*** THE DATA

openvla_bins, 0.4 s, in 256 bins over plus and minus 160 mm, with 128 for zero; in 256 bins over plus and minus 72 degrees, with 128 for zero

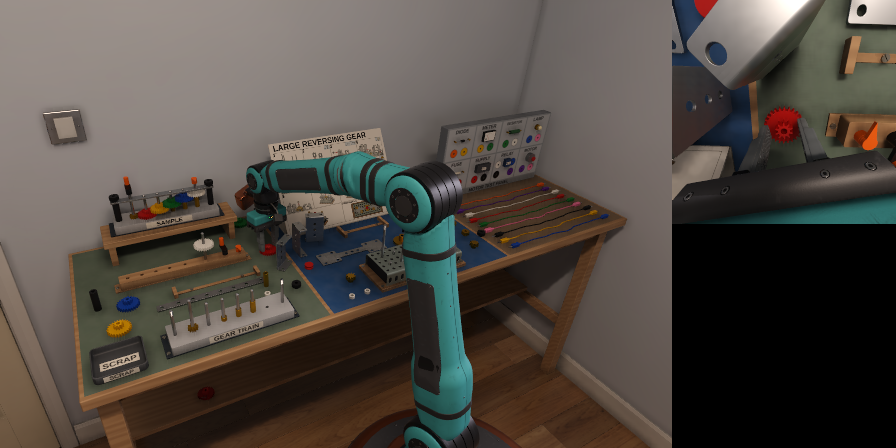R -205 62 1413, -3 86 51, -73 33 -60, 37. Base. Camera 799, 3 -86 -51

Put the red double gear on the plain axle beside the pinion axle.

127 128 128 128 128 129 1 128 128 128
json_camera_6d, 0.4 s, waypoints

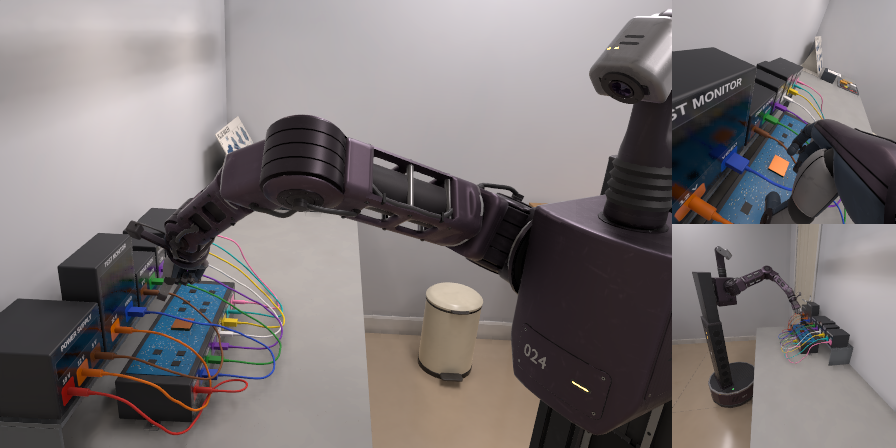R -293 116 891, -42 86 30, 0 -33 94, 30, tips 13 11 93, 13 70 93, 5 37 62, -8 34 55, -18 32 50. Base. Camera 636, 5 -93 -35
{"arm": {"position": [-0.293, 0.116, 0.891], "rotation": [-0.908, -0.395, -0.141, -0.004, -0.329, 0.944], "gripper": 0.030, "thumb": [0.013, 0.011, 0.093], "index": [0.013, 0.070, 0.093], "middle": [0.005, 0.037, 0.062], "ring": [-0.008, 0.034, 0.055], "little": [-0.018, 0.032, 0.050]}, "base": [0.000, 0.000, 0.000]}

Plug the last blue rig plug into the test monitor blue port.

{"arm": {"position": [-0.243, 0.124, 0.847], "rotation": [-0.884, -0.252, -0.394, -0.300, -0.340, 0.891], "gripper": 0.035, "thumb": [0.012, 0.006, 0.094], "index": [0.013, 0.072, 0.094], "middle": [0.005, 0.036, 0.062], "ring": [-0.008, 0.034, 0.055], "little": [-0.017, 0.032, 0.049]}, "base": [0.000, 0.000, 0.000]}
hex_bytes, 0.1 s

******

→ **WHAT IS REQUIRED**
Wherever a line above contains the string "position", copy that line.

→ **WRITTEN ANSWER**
{"arm": {"position": [-0.293, 0.116, 0.891], "rotation": [-0.908, -0.395, -0.141, -0.004, -0.329, 0.944], "gripper": 0.030, "thumb": [0.013, 0.011, 0.093], "index": [0.013, 0.070, 0.093], "middle": [0.005, 0.037, 0.062], "ring": [-0.008, 0.034, 0.055], "little": [-0.018, 0.032, 0.050]}, "base": [0.000, 0.000, 0.000]}
{"arm": {"position": [-0.243, 0.124, 0.847], "rotation": [-0.884, -0.252, -0.394, -0.300, -0.340, 0.891], "gripper": 0.035, "thumb": [0.012, 0.006, 0.094], "index": [0.013, 0.072, 0.094], "middle": [0.005, 0.036, 0.062], "ring": [-0.008, 0.034, 0.055], "little": [-0.017, 0.032, 0.049]}, "base": [0.000, 0.000, 0.000]}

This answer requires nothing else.